Lab 12: In-Lab Problem

Today's in-lab project is similar to the movie-matching game called six degrees of Kevin Bacon. We are providing you a data file that represents an undirected graph where there exists an edge between an actor and a movie if that actor was in that movie. Thus, your problem is to leverage NetworkX such that you can perform lookups of the shortest paths between actors.

The following is a function that you can use to import the graph.

from networkx import *
from string import replace
def import_graph():
    fname = raw_input("Enter the filename of the graph: ");
    G = Graph()
    f = open(fname)
    for edge in f:
        a,b = edge.split('\t')
        b = b.replace ( "\n", "" )
    return G

The \t character is the separator between actor and movie. Also, note that ordering doesn't matter here, since the graph is undirected.

Then, create a procedure separation that leverages the imported graph to find the shortest path between two actors. Prompt for two actors names, then use the NetworkX function shortest_path in the following manner:

 networkx.path.shortest_path(G, 'Bloom, Orlando', 'Bacon, Kevin')

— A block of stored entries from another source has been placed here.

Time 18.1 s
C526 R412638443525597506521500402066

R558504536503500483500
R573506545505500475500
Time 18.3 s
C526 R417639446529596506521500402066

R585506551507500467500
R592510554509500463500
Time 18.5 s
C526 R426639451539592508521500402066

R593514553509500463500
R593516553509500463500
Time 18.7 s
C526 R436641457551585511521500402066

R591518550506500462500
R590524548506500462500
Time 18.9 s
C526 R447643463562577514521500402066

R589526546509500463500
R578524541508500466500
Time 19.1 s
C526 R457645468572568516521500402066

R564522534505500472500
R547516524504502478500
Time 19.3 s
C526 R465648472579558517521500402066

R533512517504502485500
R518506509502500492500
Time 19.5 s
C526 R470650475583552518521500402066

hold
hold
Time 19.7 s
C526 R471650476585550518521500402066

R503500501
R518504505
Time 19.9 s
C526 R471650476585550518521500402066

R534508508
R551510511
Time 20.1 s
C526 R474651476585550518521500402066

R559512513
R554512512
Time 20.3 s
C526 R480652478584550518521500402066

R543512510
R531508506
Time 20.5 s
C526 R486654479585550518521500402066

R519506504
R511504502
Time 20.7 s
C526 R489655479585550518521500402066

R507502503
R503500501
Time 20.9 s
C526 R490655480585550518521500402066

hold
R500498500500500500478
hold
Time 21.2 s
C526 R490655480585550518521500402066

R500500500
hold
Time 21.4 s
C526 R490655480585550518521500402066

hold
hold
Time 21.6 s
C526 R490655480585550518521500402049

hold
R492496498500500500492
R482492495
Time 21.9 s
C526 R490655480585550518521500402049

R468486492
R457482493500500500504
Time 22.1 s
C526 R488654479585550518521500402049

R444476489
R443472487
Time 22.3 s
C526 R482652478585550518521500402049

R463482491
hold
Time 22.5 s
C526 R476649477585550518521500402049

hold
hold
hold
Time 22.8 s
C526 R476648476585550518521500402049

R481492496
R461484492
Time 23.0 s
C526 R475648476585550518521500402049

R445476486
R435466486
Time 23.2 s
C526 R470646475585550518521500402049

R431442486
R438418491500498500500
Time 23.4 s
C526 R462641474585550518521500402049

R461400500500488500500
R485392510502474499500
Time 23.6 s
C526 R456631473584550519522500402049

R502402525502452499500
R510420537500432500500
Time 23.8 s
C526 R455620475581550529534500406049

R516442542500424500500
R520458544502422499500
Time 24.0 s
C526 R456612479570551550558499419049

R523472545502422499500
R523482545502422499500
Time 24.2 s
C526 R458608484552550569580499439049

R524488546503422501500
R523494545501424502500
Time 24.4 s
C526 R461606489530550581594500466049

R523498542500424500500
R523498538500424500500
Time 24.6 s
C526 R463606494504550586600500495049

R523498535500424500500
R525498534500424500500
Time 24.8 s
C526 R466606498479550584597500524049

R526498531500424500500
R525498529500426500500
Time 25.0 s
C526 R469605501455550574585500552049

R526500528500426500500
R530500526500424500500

This will return a list of nodes. Remember, you need to make sure that both actors are in the graph before calling the shortest path function. If either actor is not in the graph, print an error message and return. This type of path will be a list returned to you by the shortest path function of the following type:

 actor -> movie -> actor -> movie -> ... -> actor

Parse the list returned in the following way, and output the results:

 Burns, George was in "Movie Movie" with Wallach, Eli 
 Wallach, Eli was in "Mystic River" with Bacon, Kevin 
 The connection number of Burns, George and Bacon, Kevin is 2.

Connection number is defined as:

  • Your connection number to yourself is 0.
  • If you were in a movie with someone, your connection to them is 1.
  • If you were never in a movie with someone, your connection to them is the number of movies in a shortest path between you and them.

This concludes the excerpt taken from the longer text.